Convert PDF or FDF to CSV?

By Emma Johnson

It seems crazy, but while Libre Base can export a form as PDF, there is no way to import the completed form data from the PDF into Libre Base.

One idea is to extract PDF form data to FDF (or unfriendly CSV) and then convert that to a friendly CSV at which point one can copy and paste CSV data into Libre Base.

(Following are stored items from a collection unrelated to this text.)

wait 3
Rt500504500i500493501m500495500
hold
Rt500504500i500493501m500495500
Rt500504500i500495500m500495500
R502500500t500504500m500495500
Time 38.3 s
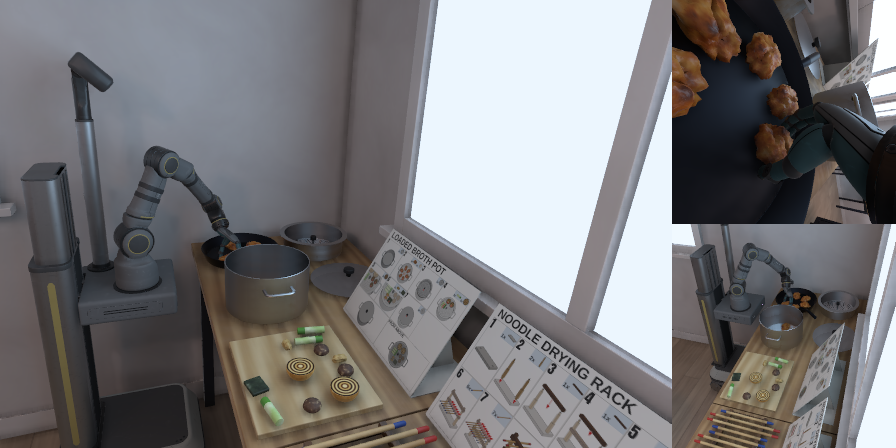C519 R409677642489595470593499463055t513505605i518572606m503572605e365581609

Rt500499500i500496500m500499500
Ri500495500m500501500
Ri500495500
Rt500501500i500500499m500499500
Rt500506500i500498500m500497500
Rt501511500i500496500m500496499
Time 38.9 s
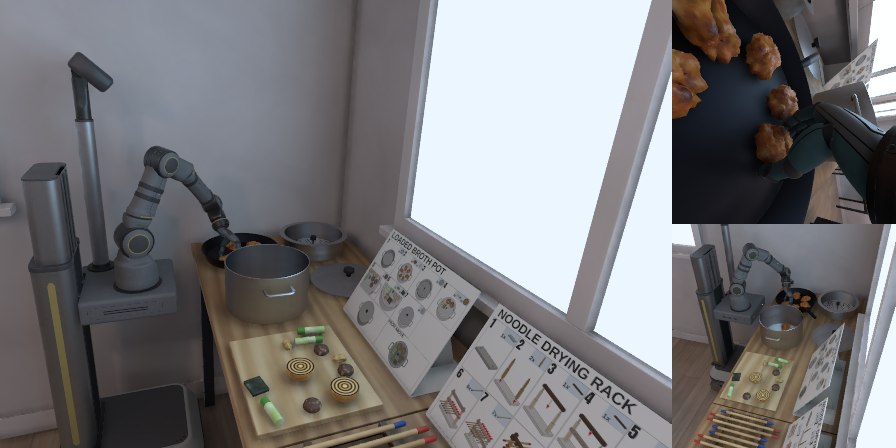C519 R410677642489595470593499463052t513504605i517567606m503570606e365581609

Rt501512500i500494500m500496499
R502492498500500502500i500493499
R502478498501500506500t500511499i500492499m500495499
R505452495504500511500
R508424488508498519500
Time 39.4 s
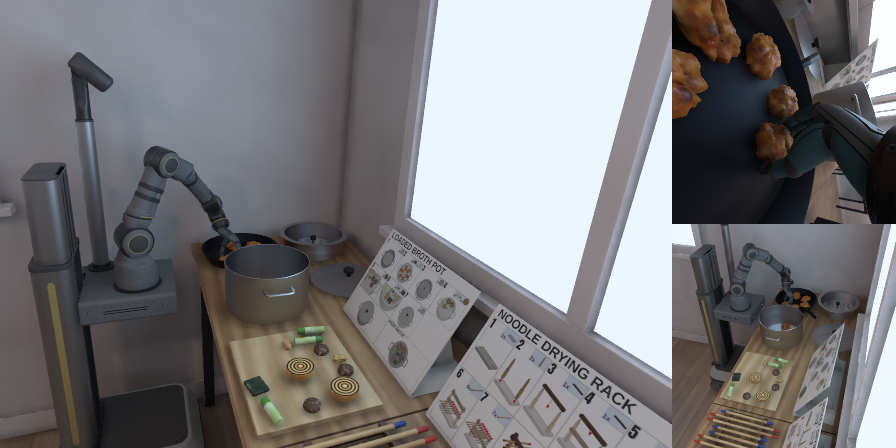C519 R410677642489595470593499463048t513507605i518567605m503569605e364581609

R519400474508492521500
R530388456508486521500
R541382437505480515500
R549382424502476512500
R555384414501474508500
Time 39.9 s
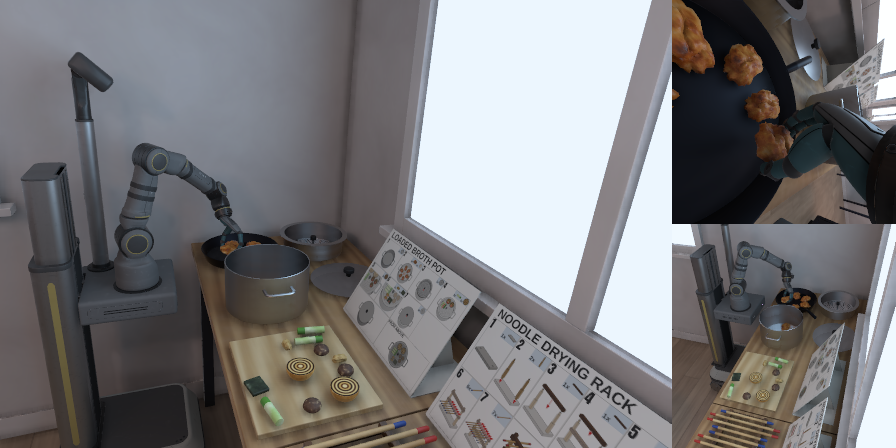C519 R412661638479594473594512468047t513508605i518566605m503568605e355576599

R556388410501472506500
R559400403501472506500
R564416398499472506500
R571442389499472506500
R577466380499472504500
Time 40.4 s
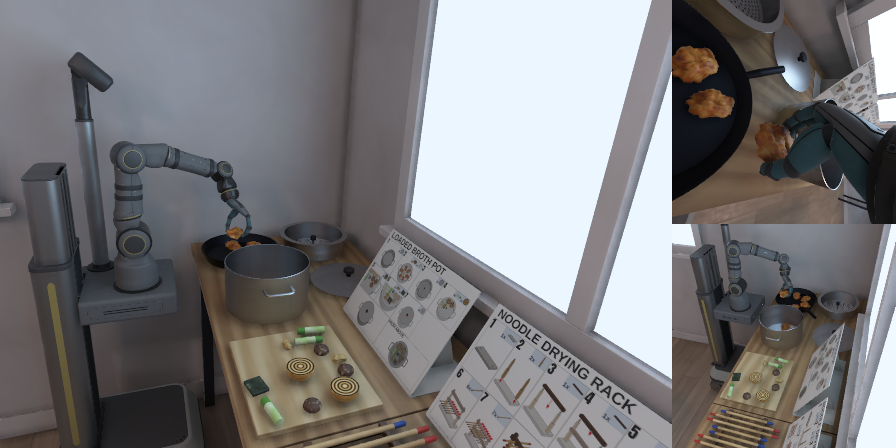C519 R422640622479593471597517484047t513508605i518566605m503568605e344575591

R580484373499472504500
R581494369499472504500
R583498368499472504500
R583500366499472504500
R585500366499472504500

  • How can I convert a PDF, FDF, or unfriendly CSV file to a friendly CSV with:
    • Row 1: "FieldName1, FieldName2, ..."
    • Row 2: "Value1, Value2, ..."

Useful files on Ge.tt until 2015,02,25:

  1. Super basic blank pdf with "Submit format" as FDF
    • Libre Base > Forms > Edit > Open Database Object --> File > Export as PDF
  2. Filled PDF made from (1)
    • Type data manually
  3. Extracted CSV data from (2)
    • pdftk filled_form-submit_format_fdf.pdf dump_data_fields output filled_form.csv
  4. Extracted FDF data from (2)
    • pdftk filled_form-submit_format_fdf.pdf generate_fdf output filled_form.fdf

*Note: You can also use Libre Base to export a blank form as XML or HTML, but I don't know how to input data into those files nor import that data back into Base.

11

3 Answers

How to convert FDF to CSV?

Option A:

awk -F "[()]" '{ if ($1=="/V ") value[$2];} \ END {printf( "CompanyName\tEmailAddress\t\tCountryOrRegion\n" ); \ for (x in value)printf("%s\t", x);print "" ; \ }' filled_form.fdf > filled_form.CSV

Option B:

grep -oP '(?<=\/T \(txt).*(?=\))' filled_form.fdf |awk '{ORS=(NR%3?",":RS)}1'; \
grep -oP '(?<=\/V \().*(?=\))' filled_form.fdf |awk '{ORS=(NR%3?",":RS)}1'; 

Short version of above command would be:

paste -sd, <(grep -oP '(?<=\/T \(txt).*(?=\))' filled_form.fdf) <(grep -oP '(?<=\/V \().*(?=\))' filled_form.fdf)

Option C:

awk 'NR%2==0{type[$0]} NR%2{value[$0]} END{for (x in type)printf("%s\t", x);print "" ;for (y in value)printf("%s\t", y);print "" ;}' <(grep -oP '(?<=\/T \(txt|\/V \().*(?=\))' filled_form.fdf)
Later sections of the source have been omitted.